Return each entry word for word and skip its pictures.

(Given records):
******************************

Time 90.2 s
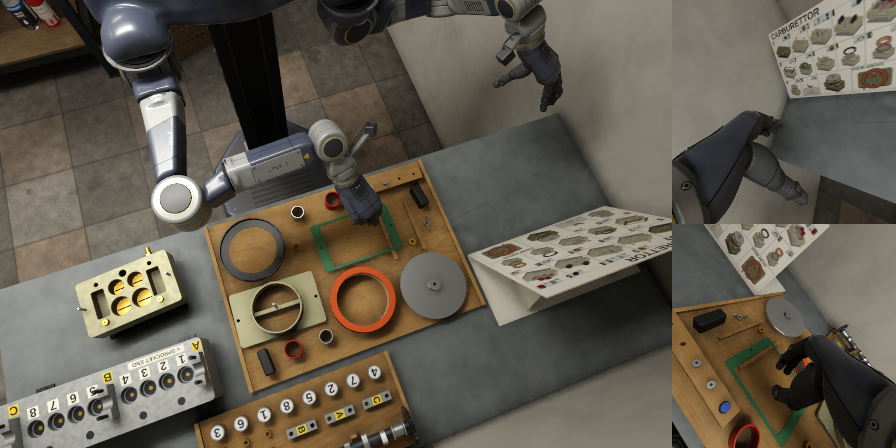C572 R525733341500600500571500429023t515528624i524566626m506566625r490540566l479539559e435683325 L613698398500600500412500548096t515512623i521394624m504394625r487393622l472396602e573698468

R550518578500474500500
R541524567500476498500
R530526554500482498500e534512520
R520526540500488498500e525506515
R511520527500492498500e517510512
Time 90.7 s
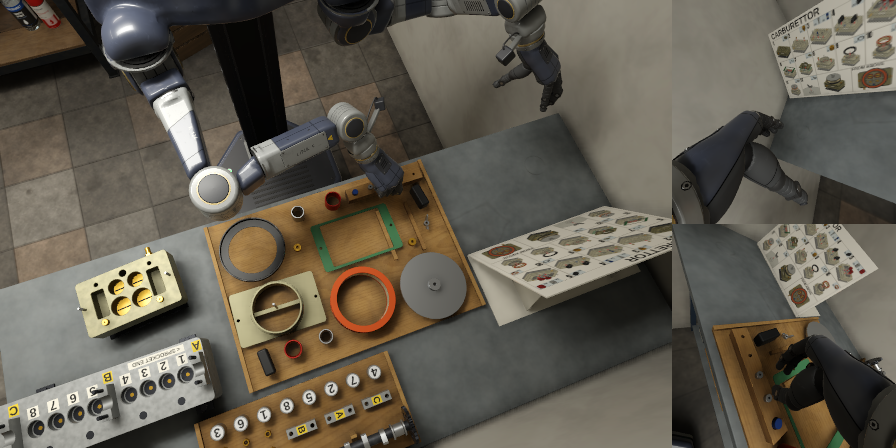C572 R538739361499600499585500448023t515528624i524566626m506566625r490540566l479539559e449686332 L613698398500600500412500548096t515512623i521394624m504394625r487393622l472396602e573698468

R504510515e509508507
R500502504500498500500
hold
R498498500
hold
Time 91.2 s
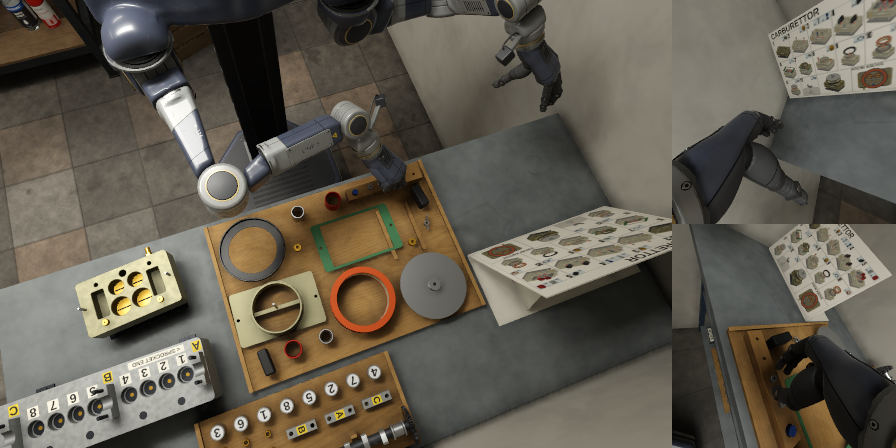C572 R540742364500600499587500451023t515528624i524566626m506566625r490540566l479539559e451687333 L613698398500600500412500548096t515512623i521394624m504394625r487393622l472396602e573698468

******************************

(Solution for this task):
Time 90.2 s
C572 R525733341500600500571500429023t515528624i524566626m506566625r490540566l479539559e435683325 L613698398500600500412500548096t515512623i521394624m504394625r487393622l472396602e573698468

R550518578500474500500
R541524567500476498500
R530526554500482498500e534512520
R520526540500488498500e525506515
R511520527500492498500e517510512
Time 90.7 s
C572 R538739361499600499585500448023t515528624i524566626m506566625r490540566l479539559e449686332 L613698398500600500412500548096t515512623i521394624m504394625r487393622l472396602e573698468

R504510515e509508507
R500502504500498500500
hold
R498498500
hold
Time 91.2 s
C572 R540742364500600499587500451023t515528624i524566626m506566625r490540566l479539559e451687333 L613698398500600500412500548096t515512623i521394624m504394625r487393622l472396602e573698468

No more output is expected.